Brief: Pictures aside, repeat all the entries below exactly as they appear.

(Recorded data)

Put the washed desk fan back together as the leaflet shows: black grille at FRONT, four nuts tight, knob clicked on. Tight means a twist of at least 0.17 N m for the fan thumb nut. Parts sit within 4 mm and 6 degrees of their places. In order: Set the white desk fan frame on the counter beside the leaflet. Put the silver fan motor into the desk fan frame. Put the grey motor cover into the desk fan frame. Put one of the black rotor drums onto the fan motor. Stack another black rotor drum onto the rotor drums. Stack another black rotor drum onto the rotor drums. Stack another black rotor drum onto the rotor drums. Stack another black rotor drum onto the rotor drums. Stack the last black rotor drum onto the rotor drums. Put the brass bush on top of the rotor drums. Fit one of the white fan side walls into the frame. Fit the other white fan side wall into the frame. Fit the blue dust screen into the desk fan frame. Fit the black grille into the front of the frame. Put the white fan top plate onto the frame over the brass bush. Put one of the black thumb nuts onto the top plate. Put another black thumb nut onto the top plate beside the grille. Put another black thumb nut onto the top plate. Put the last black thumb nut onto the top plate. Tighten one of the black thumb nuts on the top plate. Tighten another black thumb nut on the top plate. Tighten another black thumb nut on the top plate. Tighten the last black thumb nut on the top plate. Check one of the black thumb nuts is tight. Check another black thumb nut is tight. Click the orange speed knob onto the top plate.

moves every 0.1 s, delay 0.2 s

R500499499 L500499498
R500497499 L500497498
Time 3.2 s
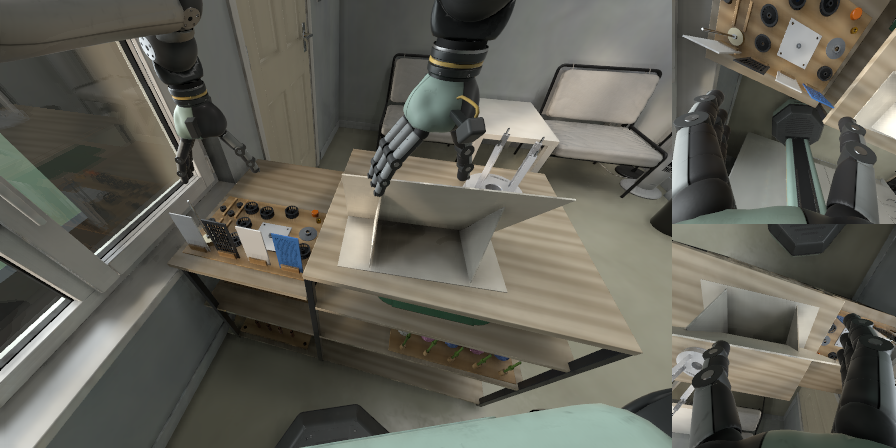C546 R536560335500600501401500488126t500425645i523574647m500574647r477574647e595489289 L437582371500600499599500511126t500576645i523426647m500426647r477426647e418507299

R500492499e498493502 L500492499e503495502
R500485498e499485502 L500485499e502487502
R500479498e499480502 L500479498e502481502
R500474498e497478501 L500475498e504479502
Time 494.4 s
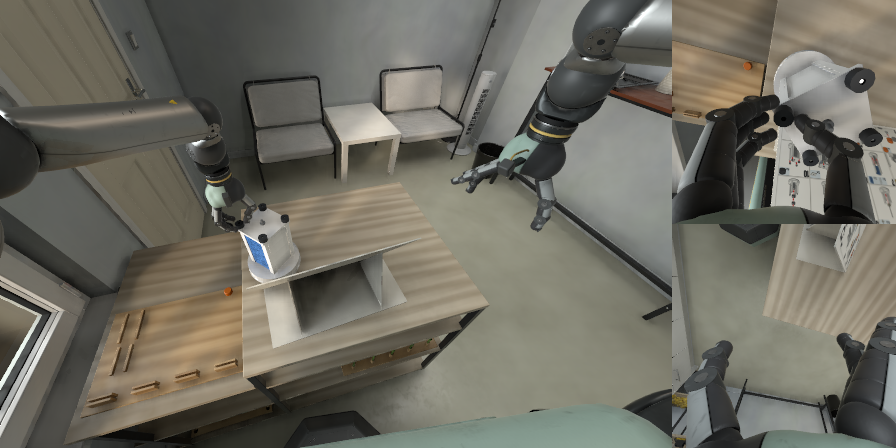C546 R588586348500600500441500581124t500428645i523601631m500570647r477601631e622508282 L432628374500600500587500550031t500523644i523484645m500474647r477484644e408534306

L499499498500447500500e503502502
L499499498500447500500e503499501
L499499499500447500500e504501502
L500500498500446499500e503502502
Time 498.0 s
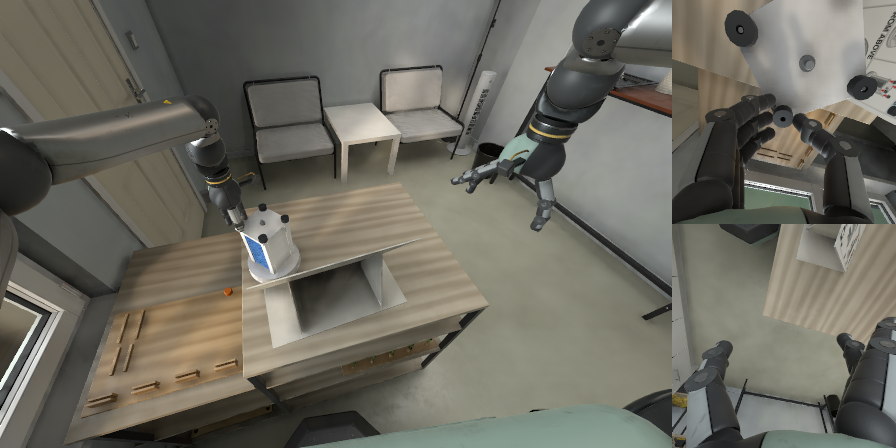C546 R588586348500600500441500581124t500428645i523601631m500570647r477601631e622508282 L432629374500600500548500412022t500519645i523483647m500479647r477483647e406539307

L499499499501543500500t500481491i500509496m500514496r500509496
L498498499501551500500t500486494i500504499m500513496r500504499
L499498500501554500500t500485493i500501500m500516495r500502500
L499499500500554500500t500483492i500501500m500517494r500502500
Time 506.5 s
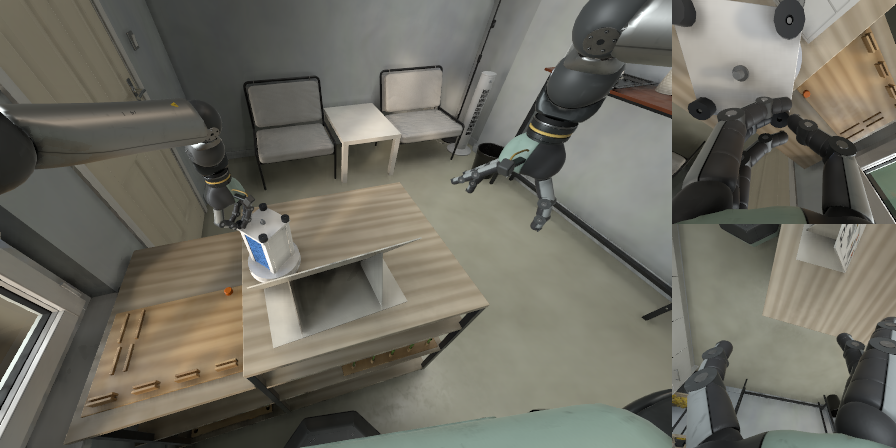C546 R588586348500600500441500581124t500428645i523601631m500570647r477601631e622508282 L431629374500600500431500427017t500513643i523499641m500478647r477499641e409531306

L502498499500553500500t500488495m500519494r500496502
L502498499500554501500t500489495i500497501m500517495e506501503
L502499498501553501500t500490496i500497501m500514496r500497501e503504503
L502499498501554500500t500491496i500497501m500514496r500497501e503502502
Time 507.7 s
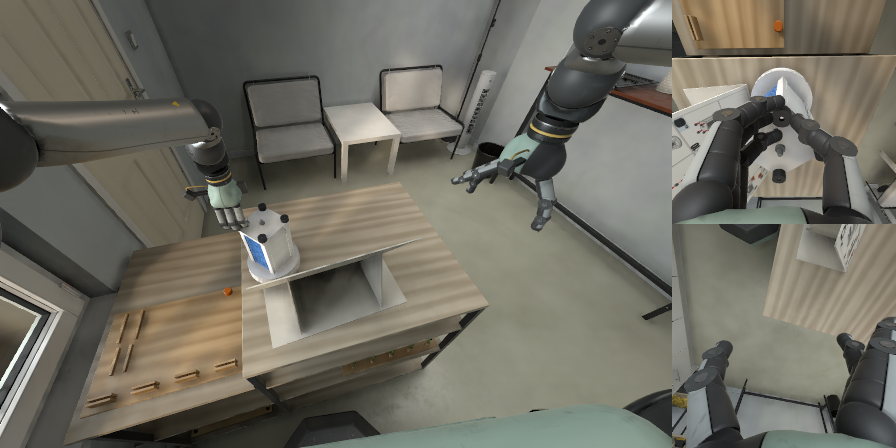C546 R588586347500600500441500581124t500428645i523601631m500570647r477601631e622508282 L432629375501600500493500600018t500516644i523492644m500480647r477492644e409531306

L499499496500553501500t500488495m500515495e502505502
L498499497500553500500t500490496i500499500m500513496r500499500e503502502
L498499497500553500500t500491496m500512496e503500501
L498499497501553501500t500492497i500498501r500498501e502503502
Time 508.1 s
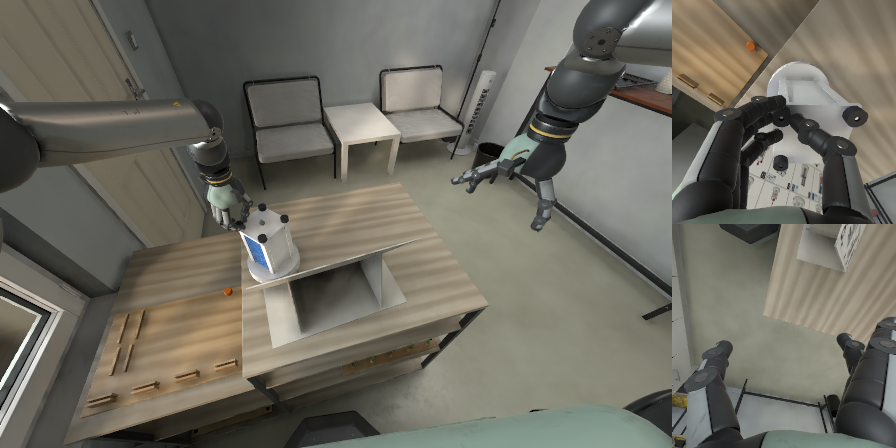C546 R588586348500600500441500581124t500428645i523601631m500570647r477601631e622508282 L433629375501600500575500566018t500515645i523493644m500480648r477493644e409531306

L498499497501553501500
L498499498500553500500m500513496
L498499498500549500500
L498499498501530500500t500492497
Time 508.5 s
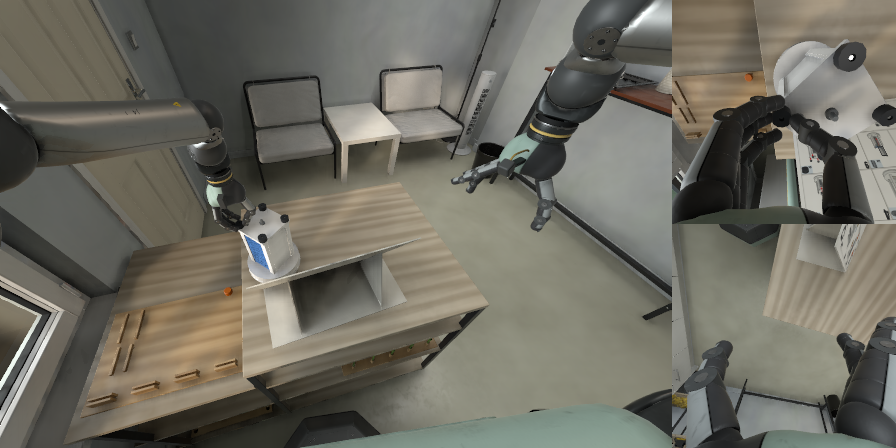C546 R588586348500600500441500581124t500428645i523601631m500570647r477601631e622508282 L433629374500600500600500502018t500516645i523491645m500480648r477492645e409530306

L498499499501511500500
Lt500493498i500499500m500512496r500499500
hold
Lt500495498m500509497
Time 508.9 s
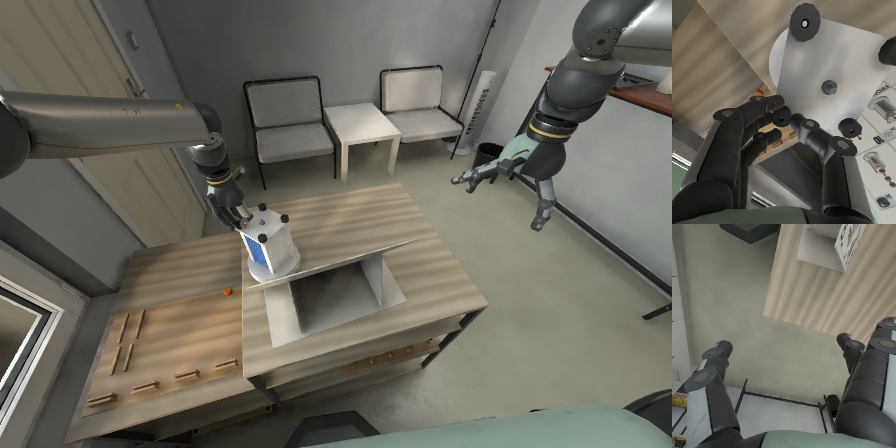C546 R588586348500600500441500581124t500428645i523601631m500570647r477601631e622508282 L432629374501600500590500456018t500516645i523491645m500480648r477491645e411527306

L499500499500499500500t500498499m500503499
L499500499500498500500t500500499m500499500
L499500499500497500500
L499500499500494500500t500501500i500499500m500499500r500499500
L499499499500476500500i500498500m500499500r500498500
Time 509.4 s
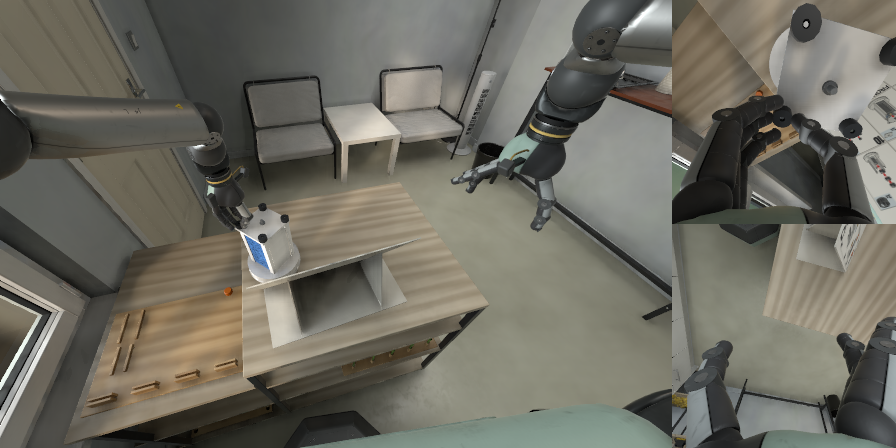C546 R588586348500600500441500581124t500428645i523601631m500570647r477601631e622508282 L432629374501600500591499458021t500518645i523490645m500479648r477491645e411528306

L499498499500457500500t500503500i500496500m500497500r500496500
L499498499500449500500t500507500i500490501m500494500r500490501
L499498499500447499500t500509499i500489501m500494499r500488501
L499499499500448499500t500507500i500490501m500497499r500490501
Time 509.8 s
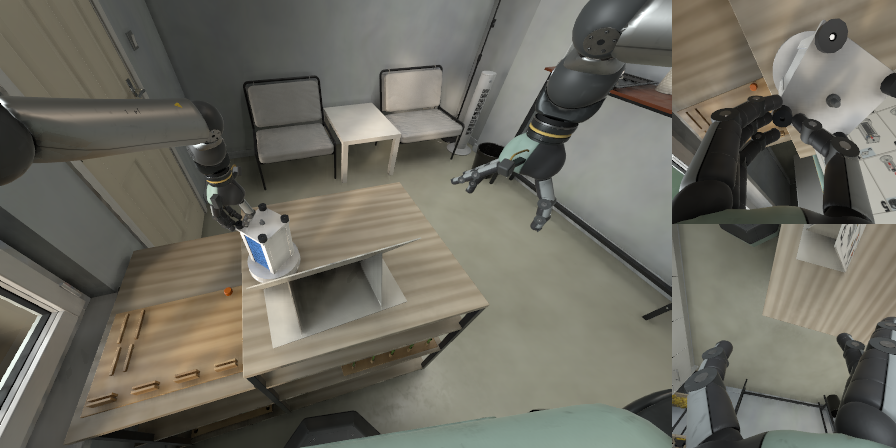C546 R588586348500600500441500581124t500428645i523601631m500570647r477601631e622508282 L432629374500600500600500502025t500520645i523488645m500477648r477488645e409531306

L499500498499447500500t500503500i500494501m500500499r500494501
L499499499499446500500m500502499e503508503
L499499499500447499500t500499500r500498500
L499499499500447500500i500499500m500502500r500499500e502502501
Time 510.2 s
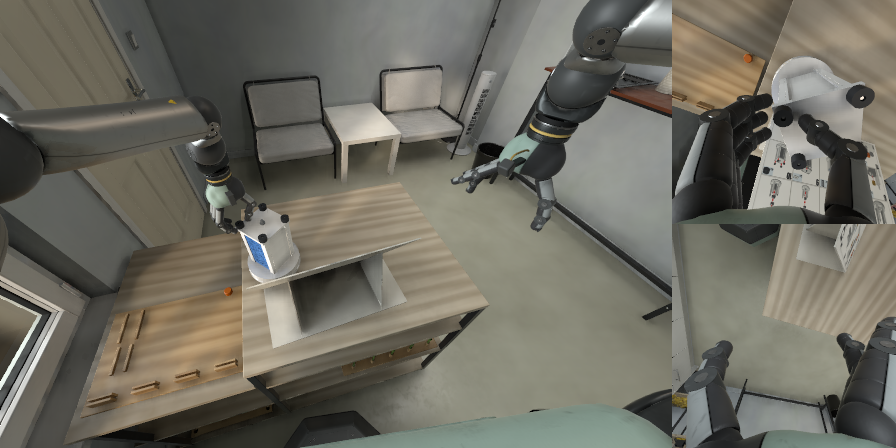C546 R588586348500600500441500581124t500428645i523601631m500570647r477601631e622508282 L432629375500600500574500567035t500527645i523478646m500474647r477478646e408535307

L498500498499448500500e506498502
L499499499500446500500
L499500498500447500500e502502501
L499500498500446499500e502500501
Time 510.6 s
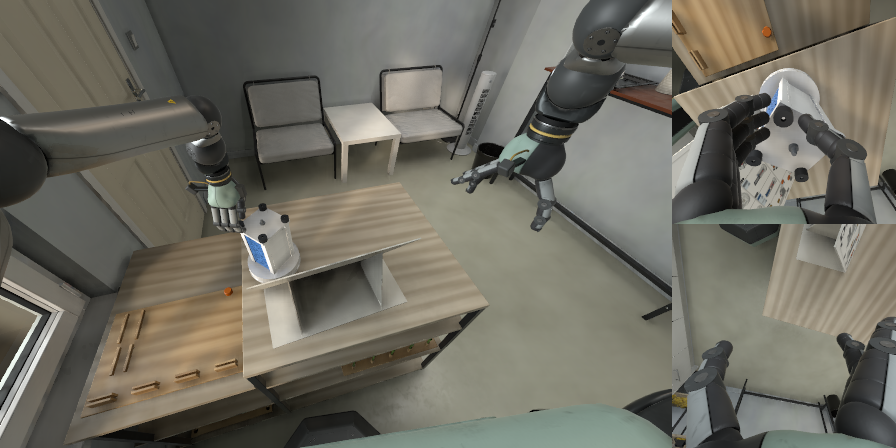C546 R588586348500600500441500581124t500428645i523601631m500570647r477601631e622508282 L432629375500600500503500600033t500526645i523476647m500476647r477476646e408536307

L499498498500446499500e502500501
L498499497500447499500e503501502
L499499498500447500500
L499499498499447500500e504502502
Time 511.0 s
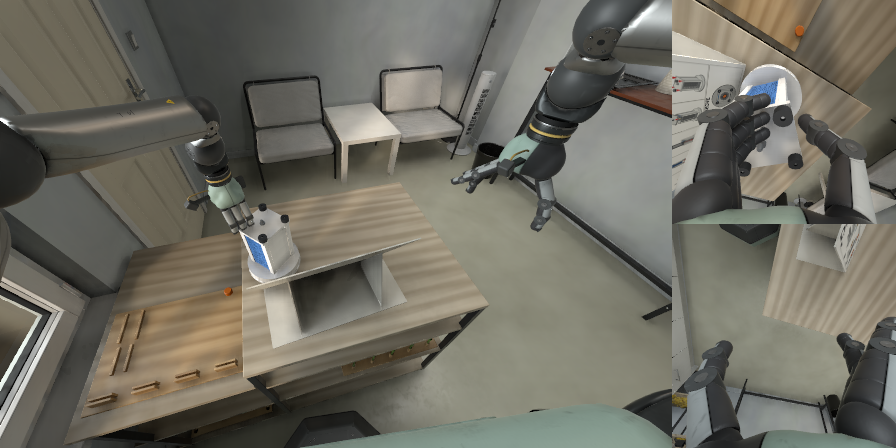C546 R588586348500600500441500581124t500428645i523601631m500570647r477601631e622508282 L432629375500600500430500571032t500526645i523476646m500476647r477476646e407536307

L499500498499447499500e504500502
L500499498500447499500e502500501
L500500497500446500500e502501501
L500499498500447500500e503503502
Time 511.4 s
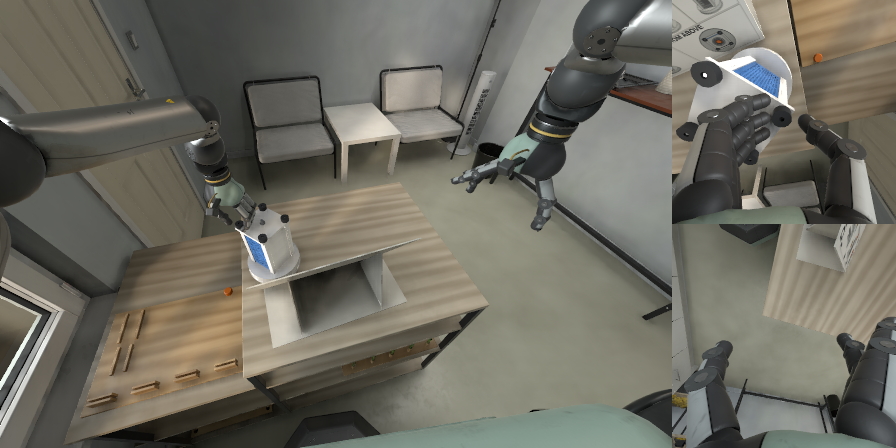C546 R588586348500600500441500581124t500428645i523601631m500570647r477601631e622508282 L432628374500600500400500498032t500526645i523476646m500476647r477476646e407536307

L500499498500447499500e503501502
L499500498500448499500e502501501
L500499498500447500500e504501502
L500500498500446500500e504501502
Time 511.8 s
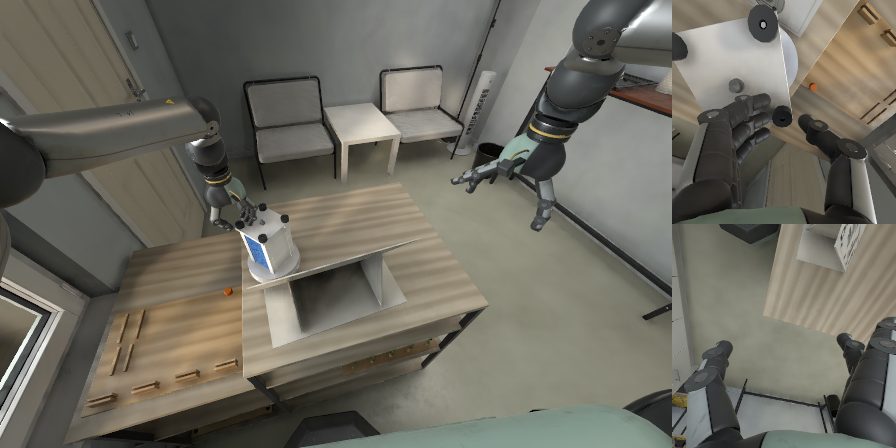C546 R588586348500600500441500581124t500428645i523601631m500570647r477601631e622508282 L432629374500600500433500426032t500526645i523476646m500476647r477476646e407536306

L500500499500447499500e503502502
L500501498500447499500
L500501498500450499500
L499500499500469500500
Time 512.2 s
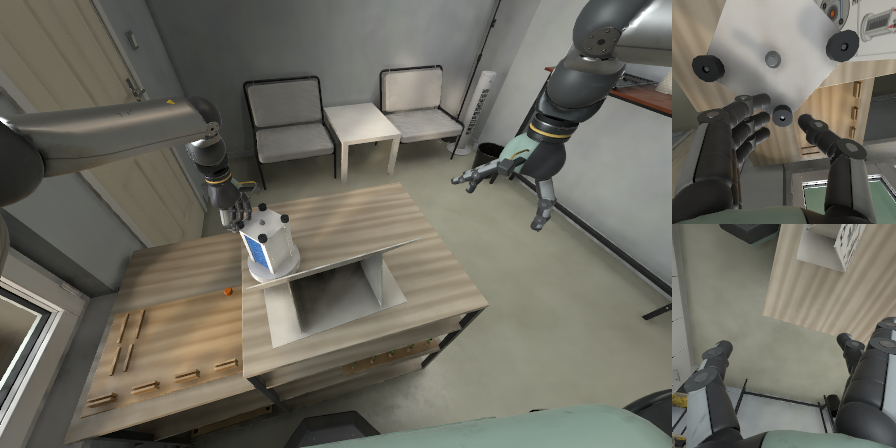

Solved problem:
Put the washed desk fan back together as the leaflet shows: black grille at FRONT, four nuts tight, knob clicked on. Tight means a twist of at least 0.17 N m for the fan thumb nut. Parts sit within 4 mm and 6 degrees of their places. In order: Set the white desk fan frame on the counter beside the leaflet. Put the silver fan motor into the desk fan frame. Put the grey motor cover into the desk fan frame. Put one of the black rotor drums onto the fan motor. Stack another black rotor drum onto the rotor drums. Stack another black rotor drum onto the rotor drums. Stack another black rotor drum onto the rotor drums. Stack another black rotor drum onto the rotor drums. Stack the last black rotor drum onto the rotor drums. Put the brass bush on top of the rotor drums. Fit one of the white fan side walls into the frame. Fit the other white fan side wall into the frame. Fit the blue dust screen into the desk fan frame. Fit the black grille into the front of the frame. Put the white fan top plate onto the frame over the brass bush. Put one of the black thumb nuts onto the top plate. Put another black thumb nut onto the top plate beside the grille. Put another black thumb nut onto the top plate. Put the last black thumb nut onto the top plate. Tighten one of the black thumb nuts on the top plate. Tighten another black thumb nut on the top plate. Tighten another black thumb nut on the top plate. Tighten the last black thumb nut on the top plate. Check one of the black thumb nuts is tight. Check another black thumb nut is tight. Click the orange speed knob onto the top plate.

moves every 0.1 s, delay 0.2 s

R500499499 L500499498
R500497499 L500497498
Time 3.2 s
C546 R536560335500600501401500488126t500425645i523574647m500574647r477574647e595489289 L437582371500600499599500511126t500576645i523426647m500426647r477426647e418507299

R500492499e498493502 L500492499e503495502
R500485498e499485502 L500485499e502487502
R500479498e499480502 L500479498e502481502
R500474498e497478501 L500475498e504479502
Time 494.4 s
C546 R588586348500600500441500581124t500428645i523601631m500570647r477601631e622508282 L432628374500600500587500550031t500523644i523484645m500474647r477484644e408534306

L499499498500447500500e503502502
L499499498500447500500e503499501
L499499499500447500500e504501502
L500500498500446499500e503502502
Time 498.0 s
C546 R588586348500600500441500581124t500428645i523601631m500570647r477601631e622508282 L432629374500600500548500412022t500519645i523483647m500479647r477483647e406539307

L499499499501543500500t500481491i500509496m500514496r500509496
L498498499501551500500t500486494i500504499m500513496r500504499
L499498500501554500500t500485493i500501500m500516495r500502500
L499499500500554500500t500483492i500501500m500517494r500502500
Time 506.5 s
C546 R588586348500600500441500581124t500428645i523601631m500570647r477601631e622508282 L431629374500600500431500427017t500513643i523499641m500478647r477499641e409531306

L502498499500553500500t500488495m500519494r500496502
L502498499500554501500t500489495i500497501m500517495e506501503
L502499498501553501500t500490496i500497501m500514496r500497501e503504503
L502499498501554500500t500491496i500497501m500514496r500497501e503502502
Time 507.7 s
C546 R588586347500600500441500581124t500428645i523601631m500570647r477601631e622508282 L432629375501600500493500600018t500516644i523492644m500480647r477492644e409531306

L499499496500553501500t500488495m500515495e502505502
L498499497500553500500t500490496i500499500m500513496r500499500e503502502
L498499497500553500500t500491496m500512496e503500501
L498499497501553501500t500492497i500498501r500498501e502503502
Time 508.1 s
C546 R588586348500600500441500581124t500428645i523601631m500570647r477601631e622508282 L433629375501600500575500566018t500515645i523493644m500480648r477493644e409531306

L498499497501553501500
L498499498500553500500m500513496
L498499498500549500500
L498499498501530500500t500492497
Time 508.5 s
C546 R588586348500600500441500581124t500428645i523601631m500570647r477601631e622508282 L433629374500600500600500502018t500516645i523491645m500480648r477492645e409530306

L498499499501511500500
Lt500493498i500499500m500512496r500499500
hold
Lt500495498m500509497
Time 508.9 s
C546 R588586348500600500441500581124t500428645i523601631m500570647r477601631e622508282 L432629374501600500590500456018t500516645i523491645m500480648r477491645e411527306

L499500499500499500500t500498499m500503499
L499500499500498500500t500500499m500499500
L499500499500497500500
L499500499500494500500t500501500i500499500m500499500r500499500
L499499499500476500500i500498500m500499500r500498500
Time 509.4 s
C546 R588586348500600500441500581124t500428645i523601631m500570647r477601631e622508282 L432629374501600500591499458021t500518645i523490645m500479648r477491645e411528306

L499498499500457500500t500503500i500496500m500497500r500496500
L499498499500449500500t500507500i500490501m500494500r500490501
L499498499500447499500t500509499i500489501m500494499r500488501
L499499499500448499500t500507500i500490501m500497499r500490501
Time 509.8 s
C546 R588586348500600500441500581124t500428645i523601631m500570647r477601631e622508282 L432629374500600500600500502025t500520645i523488645m500477648r477488645e409531306

L499500498499447500500t500503500i500494501m500500499r500494501
L499499499499446500500m500502499e503508503
L499499499500447499500t500499500r500498500
L499499499500447500500i500499500m500502500r500499500e502502501
Time 510.2 s
C546 R588586348500600500441500581124t500428645i523601631m500570647r477601631e622508282 L432629375500600500574500567035t500527645i523478646m500474647r477478646e408535307

L498500498499448500500e506498502
L499499499500446500500
L499500498500447500500e502502501
L499500498500446499500e502500501
Time 510.6 s
C546 R588586348500600500441500581124t500428645i523601631m500570647r477601631e622508282 L432629375500600500503500600033t500526645i523476647m500476647r477476646e408536307

L499498498500446499500e502500501
L498499497500447499500e503501502
L499499498500447500500
L499499498499447500500e504502502
Time 511.0 s
C546 R588586348500600500441500581124t500428645i523601631m500570647r477601631e622508282 L432629375500600500430500571032t500526645i523476646m500476647r477476646e407536307

L499500498499447499500e504500502
L500499498500447499500e502500501
L500500497500446500500e502501501
L500499498500447500500e503503502
Time 511.4 s
C546 R588586348500600500441500581124t500428645i523601631m500570647r477601631e622508282 L432628374500600500400500498032t500526645i523476646m500476647r477476646e407536307

L500499498500447499500e503501502
L499500498500448499500e502501501
L500499498500447500500e504501502
L500500498500446500500e504501502
Time 511.8 s
C546 R588586348500600500441500581124t500428645i523601631m500570647r477601631e622508282 L432629374500600500433500426032t500526645i523476646m500476647r477476646e407536306

L500500499500447499500e503502502
L500501498500447499500
L500501498500450499500
L499500499500469500500
Time 512.2 s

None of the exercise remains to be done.